On Thu, Sep 17, 2020 at 08:25:38AM -0300, Jason Gunthorpe wrote:
> On Wed, Sep 16, 2020 at 02:46:19PM -0400, Peter Xu wrote:
> 
> > My understanding is this may only work for the case when the fork()ed child
> > quitted before we reach here (so we still have mapcount==1 for the
> > page).  
> 
> Yes
> 
> > What if not?  Then mapcount will be greater than 1, and cow will
> > still trigger.  Is that what we want?
> 
> That doesn't work today anyhow, so it is fine continuing to be broken.
> 
> > Another problem is that, aiui, one of the major change previous patch proposed
> > is to avoid using lock_page() so that we never block in this path.
> 
> I saw you mention this before, but it looks like the change was to
> lift some of the atomc_reads out of the lock and avoid the lock if
> they indicate failure, checking also for page_maybe_dma_pinned()
> outside the lock just means the rare case of FOLL_PIN we will take the
> lock again.

Sorry to be unclear.  What I meant was that iiuc if we want to guarantee the
pinned page will be reused, then try_lock_page() could be too weak, and we may
still need lock_page().  E.g., an race on another thread who locked the page
accidentally which fails the try_lock_page() can trigger unexpected cow for the
pinned pages.

> 
> > Maybe even more complicated, because "correctness" should be even harder
> > than "best effort reuse" since it can cause data corruption if we didn't do it
> > right...
> 
> The only correct way is for the application to avoid write protect on
> FOLL_PIN pages. The purpose here is to allow applications that hadn't
> hit "bad luck" and failed to keep working.
> 
> Another thought is to insert a warning print here as well that the
> program is working improperly? At least it would give a transition
> period to evaluate the extent of the problem.
> 
> We are thinking it is going to be a notable regression.
> 
> I botched the last version of the patch, here is something a bit
> better.
> 
> Does it seem like it could be OK? I know very little about this part
> of the kernel

In my humble opinion, the real solution is still to use MADV_DONTFORK properly
so we should never share the DMA pages with others when we know the fact.

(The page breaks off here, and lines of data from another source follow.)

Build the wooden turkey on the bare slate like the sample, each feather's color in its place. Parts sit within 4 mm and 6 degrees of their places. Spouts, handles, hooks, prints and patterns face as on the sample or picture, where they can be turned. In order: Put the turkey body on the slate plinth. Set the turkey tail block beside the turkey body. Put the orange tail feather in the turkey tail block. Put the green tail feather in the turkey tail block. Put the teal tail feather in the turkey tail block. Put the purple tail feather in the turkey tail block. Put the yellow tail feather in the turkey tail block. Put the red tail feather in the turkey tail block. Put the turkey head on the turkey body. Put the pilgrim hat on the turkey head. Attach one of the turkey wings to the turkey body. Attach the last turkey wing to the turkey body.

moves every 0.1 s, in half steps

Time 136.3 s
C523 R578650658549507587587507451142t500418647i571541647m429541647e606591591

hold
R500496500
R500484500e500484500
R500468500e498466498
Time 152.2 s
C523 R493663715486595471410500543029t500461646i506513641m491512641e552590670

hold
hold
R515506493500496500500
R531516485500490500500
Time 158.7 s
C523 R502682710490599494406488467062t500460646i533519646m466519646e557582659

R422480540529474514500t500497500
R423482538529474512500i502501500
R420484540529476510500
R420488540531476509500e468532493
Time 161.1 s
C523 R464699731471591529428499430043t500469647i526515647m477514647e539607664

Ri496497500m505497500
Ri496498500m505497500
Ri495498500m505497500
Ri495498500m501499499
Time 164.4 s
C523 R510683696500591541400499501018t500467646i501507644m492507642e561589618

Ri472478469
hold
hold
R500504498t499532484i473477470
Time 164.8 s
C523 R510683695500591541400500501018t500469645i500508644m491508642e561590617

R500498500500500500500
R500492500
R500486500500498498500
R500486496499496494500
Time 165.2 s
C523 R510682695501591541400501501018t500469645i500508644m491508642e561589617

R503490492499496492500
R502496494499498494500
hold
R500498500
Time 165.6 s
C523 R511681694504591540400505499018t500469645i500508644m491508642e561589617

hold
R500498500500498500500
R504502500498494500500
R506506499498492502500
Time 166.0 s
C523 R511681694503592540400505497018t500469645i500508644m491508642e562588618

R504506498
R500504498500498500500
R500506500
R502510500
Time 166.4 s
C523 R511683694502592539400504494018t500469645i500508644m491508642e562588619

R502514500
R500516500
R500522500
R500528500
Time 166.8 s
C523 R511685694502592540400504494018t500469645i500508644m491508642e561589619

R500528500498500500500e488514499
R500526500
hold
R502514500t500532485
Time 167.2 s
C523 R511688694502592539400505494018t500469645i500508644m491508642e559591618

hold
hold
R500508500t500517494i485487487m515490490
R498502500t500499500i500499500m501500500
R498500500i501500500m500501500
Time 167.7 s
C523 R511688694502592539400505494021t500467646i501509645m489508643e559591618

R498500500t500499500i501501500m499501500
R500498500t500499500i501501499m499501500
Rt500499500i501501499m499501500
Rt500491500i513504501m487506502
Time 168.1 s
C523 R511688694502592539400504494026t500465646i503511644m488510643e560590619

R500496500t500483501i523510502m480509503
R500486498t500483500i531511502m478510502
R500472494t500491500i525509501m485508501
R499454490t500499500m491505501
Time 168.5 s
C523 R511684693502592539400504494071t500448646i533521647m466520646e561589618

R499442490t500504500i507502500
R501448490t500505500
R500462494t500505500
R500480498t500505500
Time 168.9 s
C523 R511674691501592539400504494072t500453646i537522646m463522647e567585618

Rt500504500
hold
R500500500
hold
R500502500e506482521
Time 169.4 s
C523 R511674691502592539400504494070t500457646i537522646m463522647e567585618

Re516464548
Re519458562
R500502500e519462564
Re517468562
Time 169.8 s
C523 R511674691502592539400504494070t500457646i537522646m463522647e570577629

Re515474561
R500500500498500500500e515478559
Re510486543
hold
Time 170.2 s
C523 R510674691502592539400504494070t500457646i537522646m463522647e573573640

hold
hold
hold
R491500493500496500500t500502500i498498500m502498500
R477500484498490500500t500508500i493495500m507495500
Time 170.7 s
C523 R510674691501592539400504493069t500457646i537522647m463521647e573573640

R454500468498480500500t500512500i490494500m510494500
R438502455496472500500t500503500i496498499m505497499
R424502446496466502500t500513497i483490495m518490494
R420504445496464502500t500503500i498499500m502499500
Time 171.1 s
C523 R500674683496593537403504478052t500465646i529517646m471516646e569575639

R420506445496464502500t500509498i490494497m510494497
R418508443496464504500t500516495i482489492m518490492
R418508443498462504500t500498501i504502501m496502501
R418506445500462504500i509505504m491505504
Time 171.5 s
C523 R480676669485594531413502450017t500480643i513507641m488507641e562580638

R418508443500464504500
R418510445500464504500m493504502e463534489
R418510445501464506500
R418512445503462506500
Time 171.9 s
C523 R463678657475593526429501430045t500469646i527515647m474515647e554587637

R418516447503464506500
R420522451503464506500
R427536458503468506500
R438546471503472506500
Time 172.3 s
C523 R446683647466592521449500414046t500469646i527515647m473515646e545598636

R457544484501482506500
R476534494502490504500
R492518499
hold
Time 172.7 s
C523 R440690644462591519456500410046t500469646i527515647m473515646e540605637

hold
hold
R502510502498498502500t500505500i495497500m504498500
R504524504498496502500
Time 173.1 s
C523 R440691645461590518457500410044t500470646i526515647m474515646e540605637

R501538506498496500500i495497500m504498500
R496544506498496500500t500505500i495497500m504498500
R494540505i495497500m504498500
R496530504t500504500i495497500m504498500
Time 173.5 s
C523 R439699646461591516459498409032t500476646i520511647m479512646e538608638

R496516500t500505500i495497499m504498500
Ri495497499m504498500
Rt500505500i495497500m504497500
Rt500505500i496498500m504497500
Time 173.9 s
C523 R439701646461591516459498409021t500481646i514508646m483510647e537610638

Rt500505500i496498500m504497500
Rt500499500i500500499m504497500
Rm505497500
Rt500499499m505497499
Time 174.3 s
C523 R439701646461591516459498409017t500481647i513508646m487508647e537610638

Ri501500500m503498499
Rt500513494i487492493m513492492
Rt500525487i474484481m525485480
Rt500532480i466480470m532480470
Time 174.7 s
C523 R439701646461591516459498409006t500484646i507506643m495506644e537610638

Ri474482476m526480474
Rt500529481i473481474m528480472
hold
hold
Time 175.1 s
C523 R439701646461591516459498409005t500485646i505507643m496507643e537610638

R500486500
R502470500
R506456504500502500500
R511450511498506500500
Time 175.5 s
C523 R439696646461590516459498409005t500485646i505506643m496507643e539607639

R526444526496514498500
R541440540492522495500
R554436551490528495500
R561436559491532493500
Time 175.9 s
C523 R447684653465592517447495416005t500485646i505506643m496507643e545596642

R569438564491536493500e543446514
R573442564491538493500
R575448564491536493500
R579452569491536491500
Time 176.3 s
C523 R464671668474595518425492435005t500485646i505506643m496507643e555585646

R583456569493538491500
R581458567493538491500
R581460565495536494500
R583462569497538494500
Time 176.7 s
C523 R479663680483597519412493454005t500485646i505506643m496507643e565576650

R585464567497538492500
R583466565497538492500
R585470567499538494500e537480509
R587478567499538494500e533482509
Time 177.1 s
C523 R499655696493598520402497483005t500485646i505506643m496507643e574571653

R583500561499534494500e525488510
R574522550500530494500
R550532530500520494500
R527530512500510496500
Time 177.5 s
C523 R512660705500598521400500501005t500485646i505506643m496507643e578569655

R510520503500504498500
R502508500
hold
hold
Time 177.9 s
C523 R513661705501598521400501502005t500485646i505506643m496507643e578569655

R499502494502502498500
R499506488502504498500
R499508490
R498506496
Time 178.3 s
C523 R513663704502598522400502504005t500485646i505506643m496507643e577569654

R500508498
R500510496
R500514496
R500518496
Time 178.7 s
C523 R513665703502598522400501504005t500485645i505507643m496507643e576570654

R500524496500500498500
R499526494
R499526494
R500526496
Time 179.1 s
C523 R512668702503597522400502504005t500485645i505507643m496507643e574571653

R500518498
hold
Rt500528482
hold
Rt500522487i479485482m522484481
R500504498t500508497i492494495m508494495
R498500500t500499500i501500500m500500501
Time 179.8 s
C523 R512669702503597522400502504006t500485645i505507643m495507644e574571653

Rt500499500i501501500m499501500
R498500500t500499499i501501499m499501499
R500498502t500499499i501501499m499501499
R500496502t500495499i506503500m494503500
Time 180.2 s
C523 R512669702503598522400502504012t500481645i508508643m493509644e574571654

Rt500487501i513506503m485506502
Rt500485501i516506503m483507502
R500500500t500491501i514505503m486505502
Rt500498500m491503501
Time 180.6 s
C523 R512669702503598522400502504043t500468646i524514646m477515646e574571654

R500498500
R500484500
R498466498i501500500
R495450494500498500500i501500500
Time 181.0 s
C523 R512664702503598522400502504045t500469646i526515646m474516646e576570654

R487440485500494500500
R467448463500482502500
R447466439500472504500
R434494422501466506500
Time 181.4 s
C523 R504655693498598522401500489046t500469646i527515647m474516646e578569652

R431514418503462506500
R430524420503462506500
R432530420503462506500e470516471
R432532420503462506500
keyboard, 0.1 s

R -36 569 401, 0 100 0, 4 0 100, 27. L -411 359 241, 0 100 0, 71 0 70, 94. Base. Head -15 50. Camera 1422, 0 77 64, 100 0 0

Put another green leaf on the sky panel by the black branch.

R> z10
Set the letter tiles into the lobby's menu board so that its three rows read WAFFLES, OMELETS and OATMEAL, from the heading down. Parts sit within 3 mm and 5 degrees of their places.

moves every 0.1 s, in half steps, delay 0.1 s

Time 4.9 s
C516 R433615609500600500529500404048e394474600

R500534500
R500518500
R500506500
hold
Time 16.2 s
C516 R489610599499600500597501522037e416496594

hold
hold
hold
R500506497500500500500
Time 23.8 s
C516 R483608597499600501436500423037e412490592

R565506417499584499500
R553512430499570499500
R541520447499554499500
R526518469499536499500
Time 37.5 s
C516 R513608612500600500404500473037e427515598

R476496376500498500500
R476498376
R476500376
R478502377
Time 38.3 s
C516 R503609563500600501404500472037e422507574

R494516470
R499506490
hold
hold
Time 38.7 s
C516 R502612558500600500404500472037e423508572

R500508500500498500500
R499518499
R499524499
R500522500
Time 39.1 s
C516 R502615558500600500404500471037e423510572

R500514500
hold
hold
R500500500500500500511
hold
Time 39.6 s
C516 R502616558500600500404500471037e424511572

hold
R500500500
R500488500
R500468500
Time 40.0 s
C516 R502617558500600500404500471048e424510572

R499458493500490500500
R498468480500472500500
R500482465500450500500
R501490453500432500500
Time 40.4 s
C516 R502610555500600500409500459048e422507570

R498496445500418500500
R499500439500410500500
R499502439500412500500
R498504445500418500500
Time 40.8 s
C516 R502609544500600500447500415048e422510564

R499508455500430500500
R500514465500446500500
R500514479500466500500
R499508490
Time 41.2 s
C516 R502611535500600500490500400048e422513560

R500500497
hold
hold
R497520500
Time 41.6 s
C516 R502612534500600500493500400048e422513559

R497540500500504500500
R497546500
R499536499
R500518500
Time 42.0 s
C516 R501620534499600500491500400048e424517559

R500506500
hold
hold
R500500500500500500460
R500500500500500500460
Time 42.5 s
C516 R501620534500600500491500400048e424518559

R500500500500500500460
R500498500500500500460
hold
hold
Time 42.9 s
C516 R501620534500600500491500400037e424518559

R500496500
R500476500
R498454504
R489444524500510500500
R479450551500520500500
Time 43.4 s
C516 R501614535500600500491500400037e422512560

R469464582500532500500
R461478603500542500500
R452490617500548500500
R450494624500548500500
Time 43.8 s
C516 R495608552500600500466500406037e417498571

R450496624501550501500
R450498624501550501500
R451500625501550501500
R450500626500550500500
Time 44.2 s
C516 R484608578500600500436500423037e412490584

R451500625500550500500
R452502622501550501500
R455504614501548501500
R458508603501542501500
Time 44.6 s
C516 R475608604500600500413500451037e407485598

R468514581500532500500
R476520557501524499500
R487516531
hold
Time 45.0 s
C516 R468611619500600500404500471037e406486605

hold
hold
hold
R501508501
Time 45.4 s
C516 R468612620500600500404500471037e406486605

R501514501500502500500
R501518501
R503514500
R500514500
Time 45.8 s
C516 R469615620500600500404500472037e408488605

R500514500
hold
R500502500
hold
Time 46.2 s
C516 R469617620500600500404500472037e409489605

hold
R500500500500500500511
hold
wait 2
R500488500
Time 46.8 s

The apps may work with the old kernels, but IMHO they just work by accident
because the DMA pages were luckily not shared due to any other reason when the
write-protect page fault happens. E.g., the parent did waitpid() on the childs
so it is guaranteed that there will only be one user of the page then it'll be
reused as long as we check the mapcounts. But that's kind of a "workaround" at
least to me, since I'd say the sharing should not happen at all at the first
place, right after we know it's a DMA page.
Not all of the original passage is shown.